The Wave Breaks As the wave moves into shallower water the mass of water that is the wave begins to interact more with the sandy bottom of the sea. The lower part of the wave slows, the top keeps going forward, so the wave steepens and breaks. You don't want to be broken, and every cubic meter of water weighs a ton. But if you have chosen a good surfing location the wave doesn't close out and break all at once it peels left to right, or right to left. By leaning the board to the side you can steer so that you stay on the wave just ahead of the break on the steepest part of the wave, the shoulder. (Eric is doing this in the above photo.)Here you can play with energy, dropping down the face of the wave gaining kinetic energy, the energy of motion, and losing gravitational potential energy, the energy of being high, while gravity pulls you down, later, by turning up the face of the wave, you can trade the back energy of motion for potential energy, rising to the crest of the wave. Turning up and down the face of a wave is the soul of surfing.

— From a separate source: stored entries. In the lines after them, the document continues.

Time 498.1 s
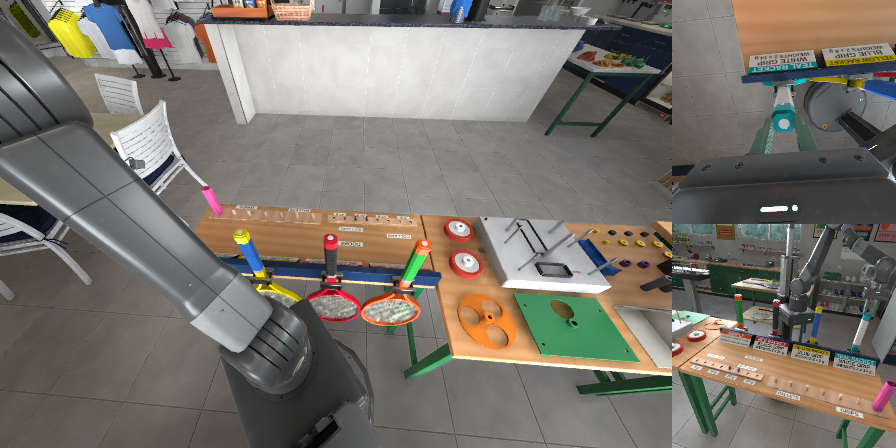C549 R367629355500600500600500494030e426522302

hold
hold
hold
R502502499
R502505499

Rocker Examine the bottom of a surfboard and you will note that it curves gently up and the tail and at the nose, this is called the bottom rocker of the board. The rocker at the rear helps you to turn the surfboard.
Push on the Water and it Pushes Back You're sliding down the face of a wave and notice that the wave is breaking to your left and is peeling to the right. You want to turn right. On a longboard you step back and shift your weight to the right. [image of longboard surfer] (On a shortboard you shift your weight back and right, put your weight more on your back foot then weight the heels or toes whichever is on the right side.) You've moved the force you exert on the surfboard back and right from where it was in balance. The board responds by rolling a bit to the right pushing the right rail into the wave, the rocker at the tail of the board pushes on the water. A person watching from the shore can see the water spray to the sides as you push it out of the way. The forces of the water on the curved bottom of the rear of the surfboard cause the board to rotate to the right.
Look at the path recorded in the water behind Lori and you can see she is turning.
You can look at her board and see it is tilted to the right and to the rear, Lori is weighting her rear foot toes to make the board turn.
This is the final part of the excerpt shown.